The committee considers these factors and obviously that gives a somewhat conservative bias. Among other things, the members of the committee are indirectly responsible for well over a million lines of code (as members of their organizations).

Yet despite these pressures, the C++ committee agreed to delay standarising C++ by a whole year so that the fabulous STL could be formally incorporated into the language. I think it’s not overstating things to say that the subsequent success of the STL has exposed problems in the C++ language itself, and that addressing these problems is the focus of its next formal revision, C++09. It’s also clear, though, that the C++ standards committee will make every effort to ensure C++09 is backwards compatible; meaning that it’s going to include all the old baggage and introduce a whole lot more.

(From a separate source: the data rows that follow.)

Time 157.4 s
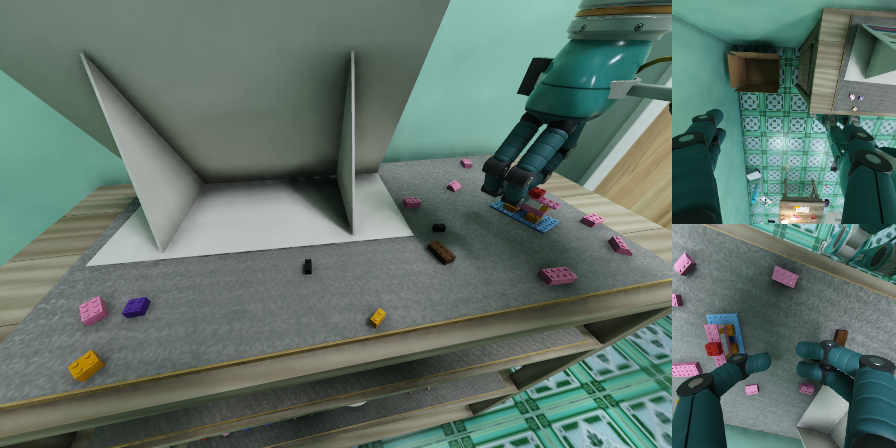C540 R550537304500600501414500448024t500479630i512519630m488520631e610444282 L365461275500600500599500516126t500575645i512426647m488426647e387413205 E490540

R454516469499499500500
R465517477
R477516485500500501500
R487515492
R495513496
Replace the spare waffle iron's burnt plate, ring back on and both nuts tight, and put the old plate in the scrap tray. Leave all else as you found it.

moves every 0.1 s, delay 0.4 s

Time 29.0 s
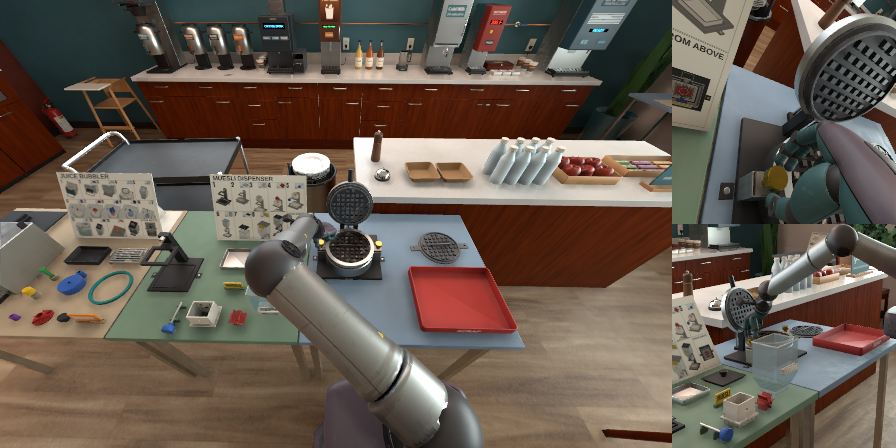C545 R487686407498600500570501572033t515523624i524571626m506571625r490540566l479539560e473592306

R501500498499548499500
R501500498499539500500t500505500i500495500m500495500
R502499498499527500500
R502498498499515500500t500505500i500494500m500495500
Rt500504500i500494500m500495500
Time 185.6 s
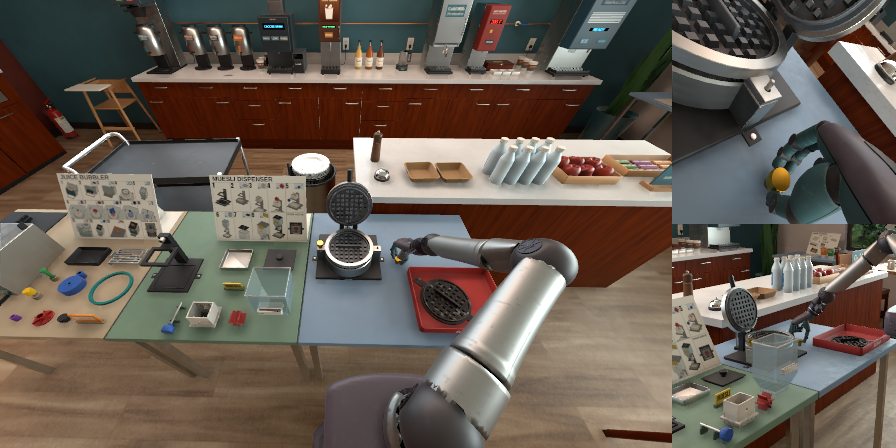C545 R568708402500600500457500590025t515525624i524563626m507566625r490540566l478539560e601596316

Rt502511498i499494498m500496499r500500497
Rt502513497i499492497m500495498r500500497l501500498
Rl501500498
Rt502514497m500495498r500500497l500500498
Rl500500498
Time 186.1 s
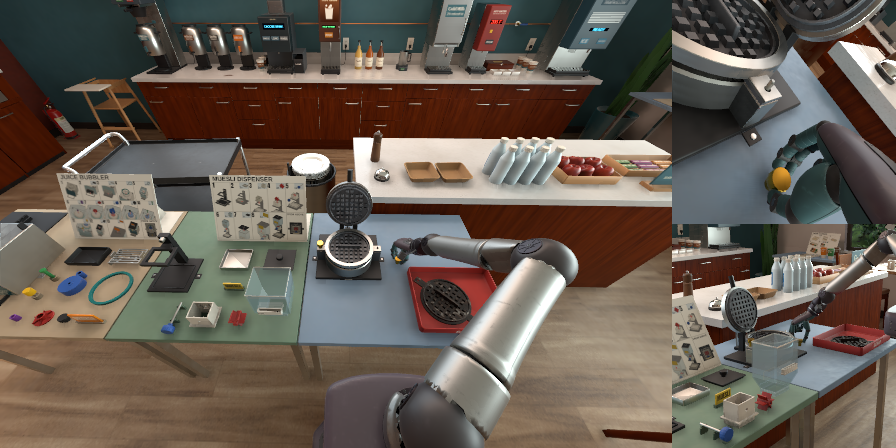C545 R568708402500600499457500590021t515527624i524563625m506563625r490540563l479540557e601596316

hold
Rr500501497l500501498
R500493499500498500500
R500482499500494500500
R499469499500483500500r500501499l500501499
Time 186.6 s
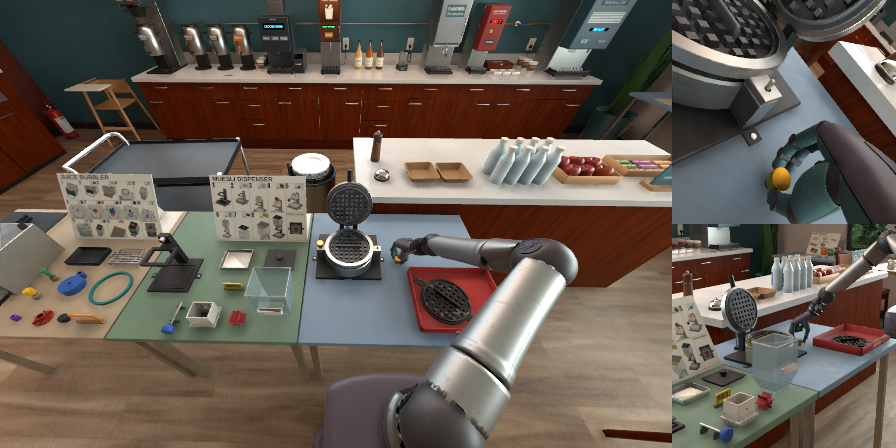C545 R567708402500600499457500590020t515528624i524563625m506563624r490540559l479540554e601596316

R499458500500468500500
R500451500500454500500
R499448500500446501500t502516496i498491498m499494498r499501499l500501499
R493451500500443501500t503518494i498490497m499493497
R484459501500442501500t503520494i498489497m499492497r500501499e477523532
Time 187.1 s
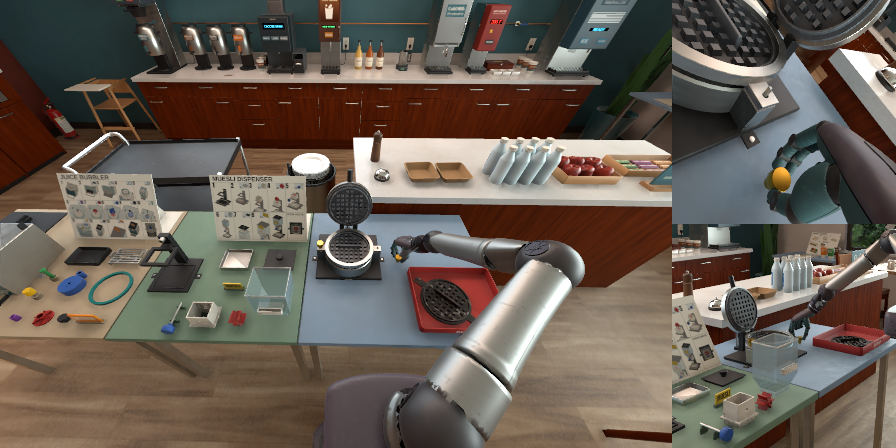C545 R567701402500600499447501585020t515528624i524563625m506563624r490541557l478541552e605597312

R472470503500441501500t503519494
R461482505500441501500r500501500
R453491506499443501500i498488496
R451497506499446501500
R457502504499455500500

Although I’m far from being a C++ language lawyer, I know C++ well enough to wield it safely. I also know C++ well enough to see that C++09 will squarely hit all the right targets: it’s going to allow us to write more compact, more readable, more efficient C++, and compiler error messages are going to make a lot more sense (once implementations are brought up to date, that is). That said, I think the ever growing C++ legacy is going to become a huge barrier to entry: if you haven’t grown up with C++, it’s going to be increasingly hard to use it, and it’s going to be a less-favoured choice for green field development.

A prediction

I would be surprised if Isobel or any of her classmates ever learn to program in C++. I expect a good few of them to learn Python.

The real world?

Stroustrup says the task facing a “real world” language like C++ isn’t as easy as a “simple design from first principles”. Well, I strive for simplicity but, paradoxically, there’s nothing easy about it. In my experience simplicity must be discovered, not designed. Thus a simple design derives from – and may indeed break – a more complex one. That’s what Python 3000 is doing.


[1] Even in this digital age, not quite any released version. The README in the Python downloads ftp site says:

If you find an older Python release (e.g. 0.9.8), we’re interested in getting a copy! mailto:webmaster@python.org

[2] The written form of human languages can be radically revised. In 1928 Kemal Atatürk didn’t just change the way Turkish was spelled: he changed the alphabet too.